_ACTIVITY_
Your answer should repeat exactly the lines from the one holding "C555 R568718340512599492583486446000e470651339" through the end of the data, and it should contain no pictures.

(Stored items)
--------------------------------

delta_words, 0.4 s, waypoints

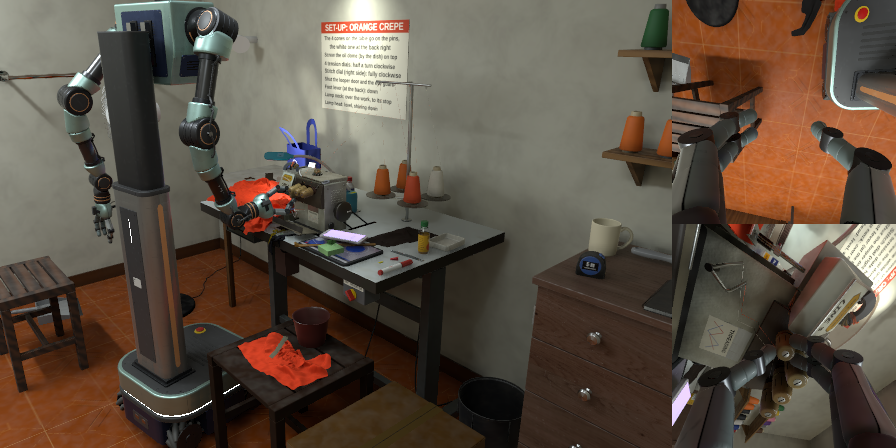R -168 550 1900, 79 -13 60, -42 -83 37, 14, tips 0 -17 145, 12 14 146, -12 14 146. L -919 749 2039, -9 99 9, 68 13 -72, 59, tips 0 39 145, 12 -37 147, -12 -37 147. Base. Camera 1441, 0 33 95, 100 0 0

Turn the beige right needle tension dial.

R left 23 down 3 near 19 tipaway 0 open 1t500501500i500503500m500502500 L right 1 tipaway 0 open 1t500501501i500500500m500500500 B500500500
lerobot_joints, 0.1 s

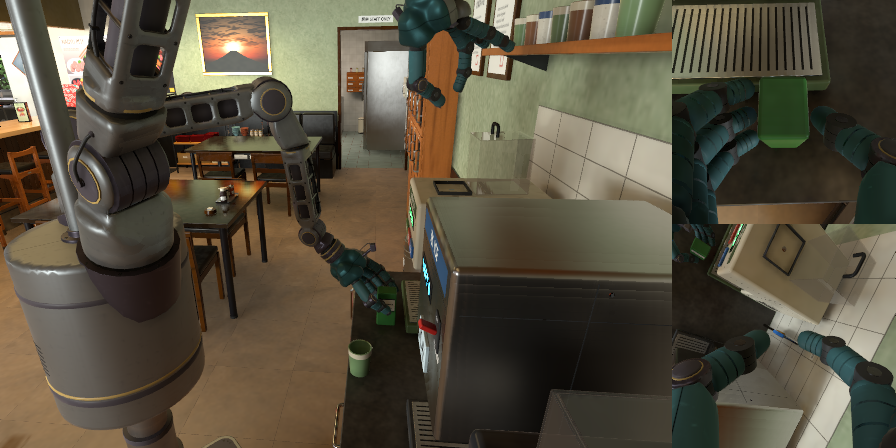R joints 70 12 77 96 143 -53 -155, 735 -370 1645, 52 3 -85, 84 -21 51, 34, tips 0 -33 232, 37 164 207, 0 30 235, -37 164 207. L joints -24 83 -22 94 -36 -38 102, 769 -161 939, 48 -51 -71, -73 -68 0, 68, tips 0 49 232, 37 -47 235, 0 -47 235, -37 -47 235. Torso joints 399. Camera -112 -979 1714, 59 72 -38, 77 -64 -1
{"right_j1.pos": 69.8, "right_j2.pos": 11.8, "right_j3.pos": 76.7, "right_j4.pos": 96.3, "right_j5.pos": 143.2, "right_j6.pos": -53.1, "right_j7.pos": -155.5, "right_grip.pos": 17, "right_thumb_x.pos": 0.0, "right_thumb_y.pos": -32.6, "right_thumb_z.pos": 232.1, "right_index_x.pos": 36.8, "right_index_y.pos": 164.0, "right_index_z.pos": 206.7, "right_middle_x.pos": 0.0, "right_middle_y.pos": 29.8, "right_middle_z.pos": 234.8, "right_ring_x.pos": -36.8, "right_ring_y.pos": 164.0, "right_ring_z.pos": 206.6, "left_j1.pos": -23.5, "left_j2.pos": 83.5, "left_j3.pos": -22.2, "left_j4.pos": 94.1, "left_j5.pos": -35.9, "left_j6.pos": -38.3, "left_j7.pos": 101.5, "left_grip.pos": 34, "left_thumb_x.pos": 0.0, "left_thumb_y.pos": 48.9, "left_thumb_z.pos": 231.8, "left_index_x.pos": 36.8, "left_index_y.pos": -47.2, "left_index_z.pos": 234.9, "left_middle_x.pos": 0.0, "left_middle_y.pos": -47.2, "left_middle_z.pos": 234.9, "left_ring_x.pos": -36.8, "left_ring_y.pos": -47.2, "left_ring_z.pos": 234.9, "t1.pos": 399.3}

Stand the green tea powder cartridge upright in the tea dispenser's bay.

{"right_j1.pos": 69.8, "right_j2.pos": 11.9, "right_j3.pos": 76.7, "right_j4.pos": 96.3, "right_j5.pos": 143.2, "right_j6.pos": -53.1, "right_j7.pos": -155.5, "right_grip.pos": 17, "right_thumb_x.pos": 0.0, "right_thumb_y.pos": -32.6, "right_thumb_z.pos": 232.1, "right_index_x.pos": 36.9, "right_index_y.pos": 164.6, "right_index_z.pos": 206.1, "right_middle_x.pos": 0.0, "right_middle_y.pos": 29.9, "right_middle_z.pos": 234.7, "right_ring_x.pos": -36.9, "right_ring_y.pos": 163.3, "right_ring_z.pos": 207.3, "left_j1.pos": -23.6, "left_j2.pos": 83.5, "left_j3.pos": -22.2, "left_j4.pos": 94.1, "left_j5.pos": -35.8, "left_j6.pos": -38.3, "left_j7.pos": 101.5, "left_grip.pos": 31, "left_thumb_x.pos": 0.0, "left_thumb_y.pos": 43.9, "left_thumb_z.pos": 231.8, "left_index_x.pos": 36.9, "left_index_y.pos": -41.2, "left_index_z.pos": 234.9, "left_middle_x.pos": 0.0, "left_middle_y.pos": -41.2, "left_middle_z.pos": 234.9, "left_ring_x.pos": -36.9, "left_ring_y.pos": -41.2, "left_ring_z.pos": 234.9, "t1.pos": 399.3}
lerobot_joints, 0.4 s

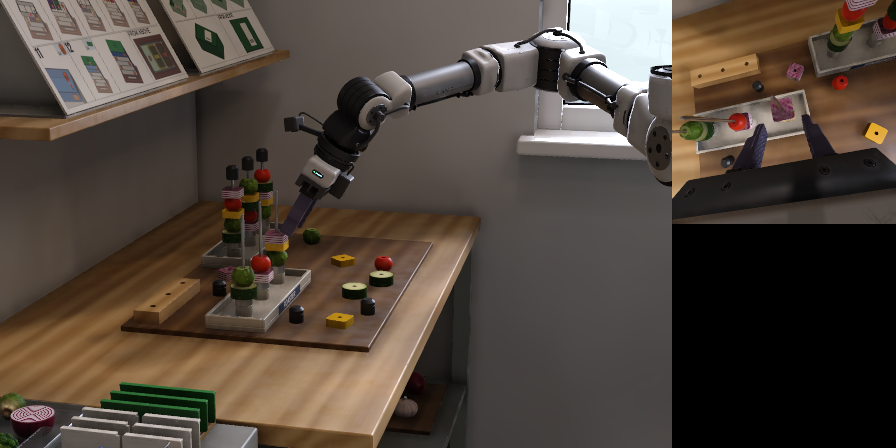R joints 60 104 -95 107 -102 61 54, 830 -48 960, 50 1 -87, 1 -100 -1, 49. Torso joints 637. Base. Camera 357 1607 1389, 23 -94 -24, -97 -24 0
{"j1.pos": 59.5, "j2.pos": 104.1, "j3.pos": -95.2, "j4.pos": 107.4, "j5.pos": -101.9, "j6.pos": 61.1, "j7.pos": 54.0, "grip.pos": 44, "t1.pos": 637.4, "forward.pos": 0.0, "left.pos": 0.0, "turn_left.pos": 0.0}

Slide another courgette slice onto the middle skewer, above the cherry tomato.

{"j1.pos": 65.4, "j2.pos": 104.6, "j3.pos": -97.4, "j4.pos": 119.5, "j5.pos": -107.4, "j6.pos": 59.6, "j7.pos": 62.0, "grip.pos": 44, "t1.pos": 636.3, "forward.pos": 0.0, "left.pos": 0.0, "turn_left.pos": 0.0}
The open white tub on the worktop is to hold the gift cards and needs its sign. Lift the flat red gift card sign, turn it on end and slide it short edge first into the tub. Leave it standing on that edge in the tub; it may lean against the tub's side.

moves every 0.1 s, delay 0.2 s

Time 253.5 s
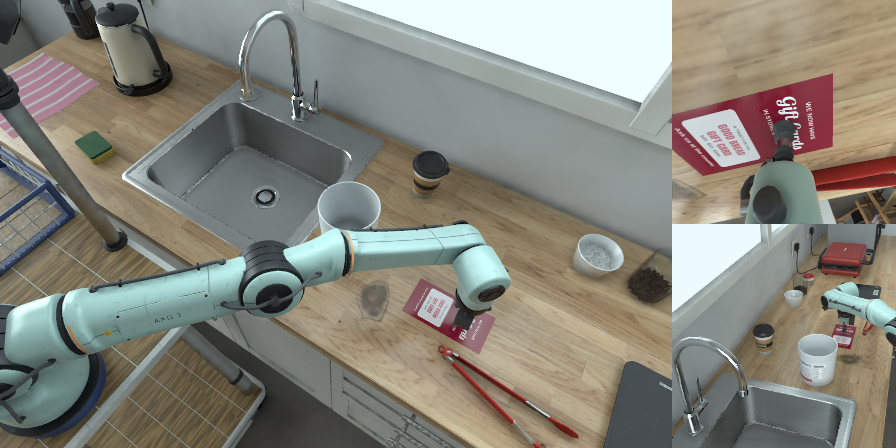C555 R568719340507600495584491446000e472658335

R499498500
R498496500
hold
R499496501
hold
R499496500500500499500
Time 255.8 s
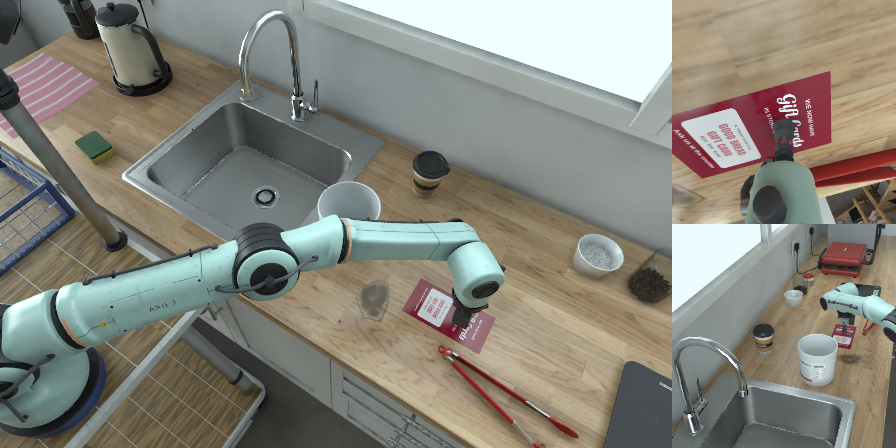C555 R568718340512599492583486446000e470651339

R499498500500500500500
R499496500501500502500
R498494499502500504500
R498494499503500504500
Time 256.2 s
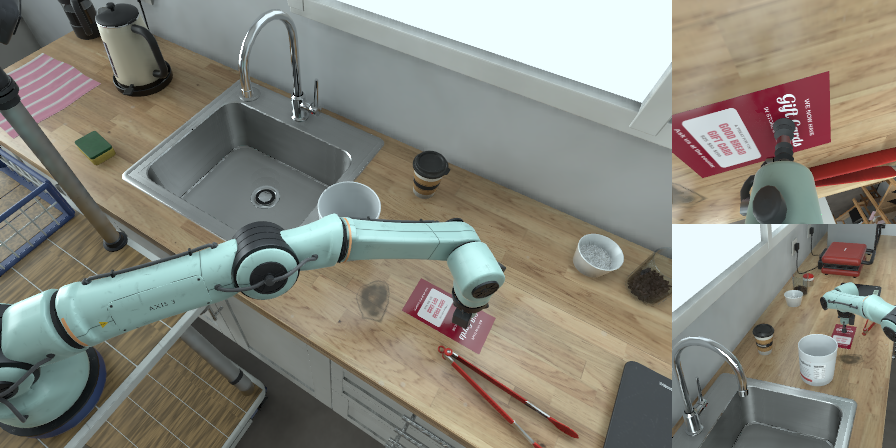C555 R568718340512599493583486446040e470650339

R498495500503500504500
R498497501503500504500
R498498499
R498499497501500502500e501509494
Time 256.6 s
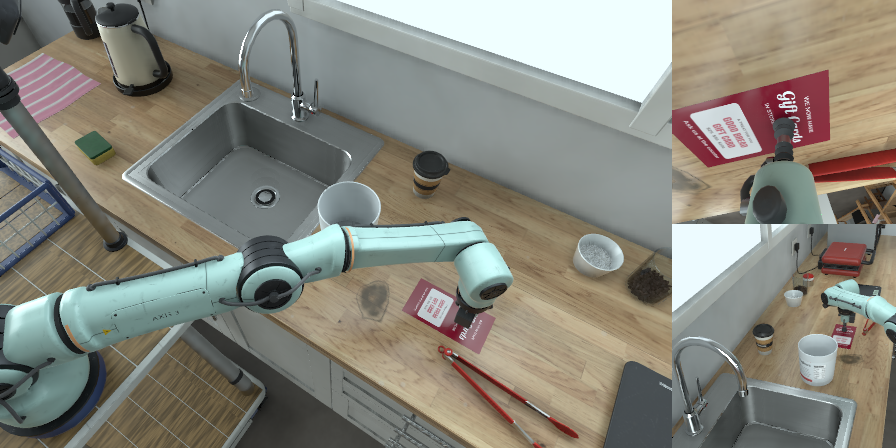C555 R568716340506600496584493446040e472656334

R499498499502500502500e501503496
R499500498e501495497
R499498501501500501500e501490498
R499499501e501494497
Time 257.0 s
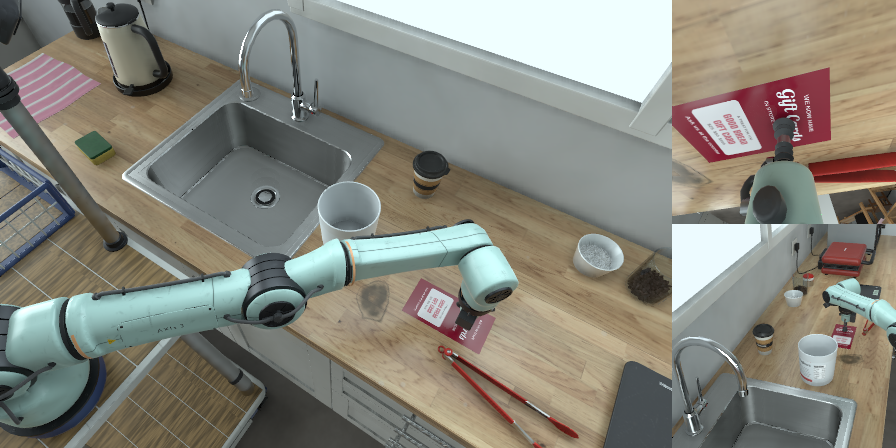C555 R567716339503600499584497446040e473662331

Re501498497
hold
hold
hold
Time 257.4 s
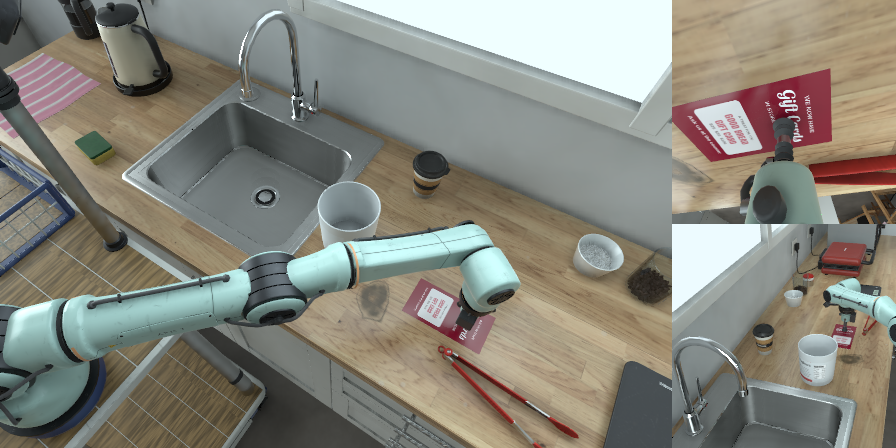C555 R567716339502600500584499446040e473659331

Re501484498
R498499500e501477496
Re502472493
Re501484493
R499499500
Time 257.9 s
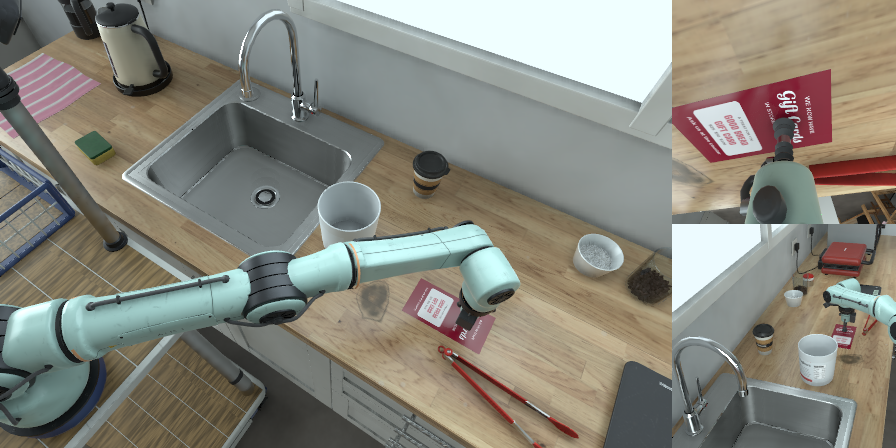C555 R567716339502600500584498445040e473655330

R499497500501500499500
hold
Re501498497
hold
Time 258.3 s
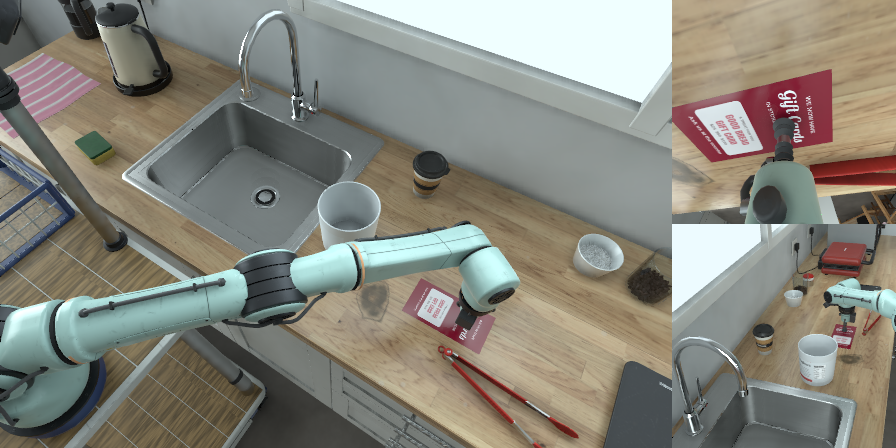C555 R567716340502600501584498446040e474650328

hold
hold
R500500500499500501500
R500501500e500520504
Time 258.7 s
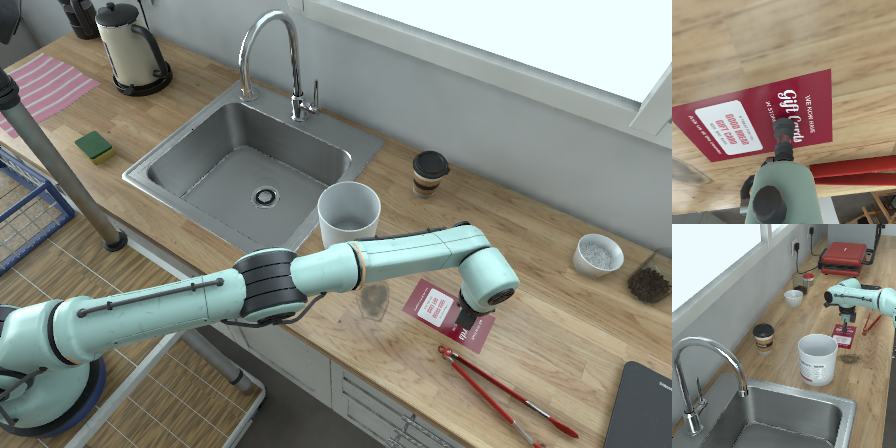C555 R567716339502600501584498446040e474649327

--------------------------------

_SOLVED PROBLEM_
C555 R568718340512599492583486446000e470651339

R499498500500500500500
R499496500501500502500
R498494499502500504500
R498494499503500504500
Time 256.2 s
C555 R568718340512599493583486446040e470650339

R498495500503500504500
R498497501503500504500
R498498499
R498499497501500502500e501509494
Time 256.6 s
C555 R568716340506600496584493446040e472656334

R499498499502500502500e501503496
R499500498e501495497
R499498501501500501500e501490498
R499499501e501494497
Time 257.0 s
C555 R567716339503600499584497446040e473662331

Re501498497
hold
hold
hold
Time 257.4 s
C555 R567716339502600500584499446040e473659331

Re501484498
R498499500e501477496
Re502472493
Re501484493
R499499500
Time 257.9 s
C555 R567716339502600500584498445040e473655330

R499497500501500499500
hold
Re501498497
hold
Time 258.3 s
C555 R567716340502600501584498446040e474650328

hold
hold
R500500500499500501500
R500501500e500520504
Time 258.7 s
C555 R567716339502600501584498446040e474649327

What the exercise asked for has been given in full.